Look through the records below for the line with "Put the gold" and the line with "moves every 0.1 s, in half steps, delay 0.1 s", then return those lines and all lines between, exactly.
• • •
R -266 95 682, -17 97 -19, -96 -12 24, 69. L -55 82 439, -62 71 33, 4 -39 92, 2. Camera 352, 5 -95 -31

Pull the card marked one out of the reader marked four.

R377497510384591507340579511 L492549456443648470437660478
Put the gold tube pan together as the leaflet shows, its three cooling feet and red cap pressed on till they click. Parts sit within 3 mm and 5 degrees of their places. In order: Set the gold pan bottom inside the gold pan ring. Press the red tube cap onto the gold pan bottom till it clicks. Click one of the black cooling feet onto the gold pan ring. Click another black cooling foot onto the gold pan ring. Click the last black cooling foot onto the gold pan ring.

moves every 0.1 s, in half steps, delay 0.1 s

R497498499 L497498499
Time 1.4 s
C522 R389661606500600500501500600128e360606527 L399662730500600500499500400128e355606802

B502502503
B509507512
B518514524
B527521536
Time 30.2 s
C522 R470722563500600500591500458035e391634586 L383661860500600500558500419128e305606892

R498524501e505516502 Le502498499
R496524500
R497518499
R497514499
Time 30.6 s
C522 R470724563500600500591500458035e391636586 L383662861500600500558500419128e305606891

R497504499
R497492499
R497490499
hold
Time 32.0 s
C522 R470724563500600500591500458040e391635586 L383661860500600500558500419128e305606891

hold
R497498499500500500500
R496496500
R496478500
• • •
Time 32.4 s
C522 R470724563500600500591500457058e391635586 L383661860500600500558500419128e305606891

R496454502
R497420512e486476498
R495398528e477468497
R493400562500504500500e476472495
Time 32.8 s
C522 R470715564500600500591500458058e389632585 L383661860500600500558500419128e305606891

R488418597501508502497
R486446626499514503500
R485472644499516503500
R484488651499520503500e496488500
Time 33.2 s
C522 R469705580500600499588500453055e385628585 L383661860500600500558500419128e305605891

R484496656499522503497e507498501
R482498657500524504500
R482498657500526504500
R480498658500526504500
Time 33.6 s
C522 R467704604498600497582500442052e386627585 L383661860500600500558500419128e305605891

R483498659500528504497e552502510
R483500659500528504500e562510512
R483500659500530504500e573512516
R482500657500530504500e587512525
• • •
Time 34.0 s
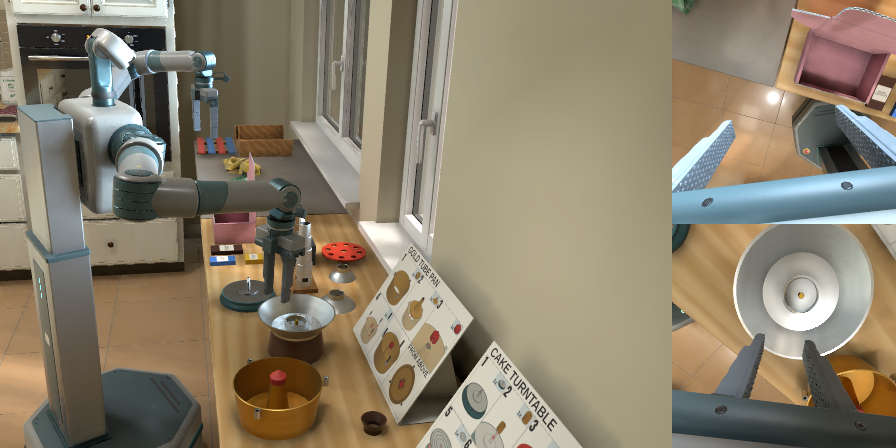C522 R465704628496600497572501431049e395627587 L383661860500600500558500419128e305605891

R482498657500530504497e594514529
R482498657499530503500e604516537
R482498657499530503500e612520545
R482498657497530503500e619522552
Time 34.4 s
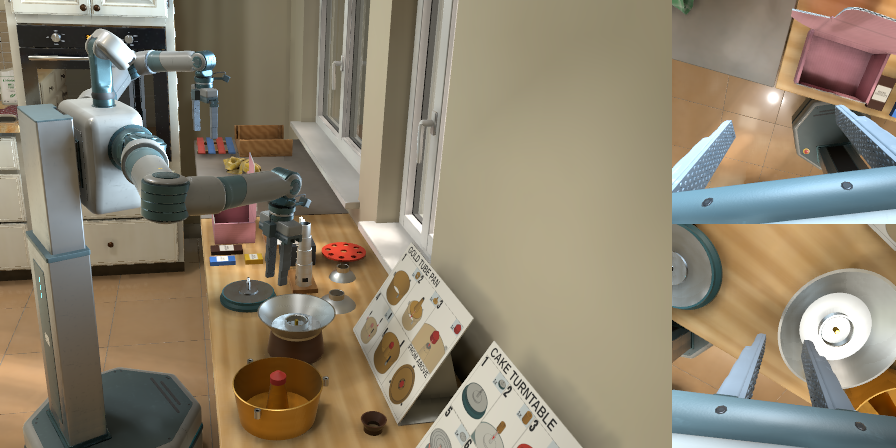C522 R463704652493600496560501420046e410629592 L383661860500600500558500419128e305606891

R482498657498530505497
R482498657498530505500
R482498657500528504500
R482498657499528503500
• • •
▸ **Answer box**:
Put the gold tube pan together as the leaflet shows, its three cooling feet and red cap pressed on till they click. Parts sit within 3 mm and 5 degrees of their places. In order: Set the gold pan bottom inside the gold pan ring. Press the red tube cap onto the gold pan bottom till it clicks. Click one of the black cooling feet onto the gold pan ring. Click another black cooling foot onto the gold pan ring. Click the last black cooling foot onto the gold pan ring.

moves every 0.1 s, in half steps, delay 0.1 s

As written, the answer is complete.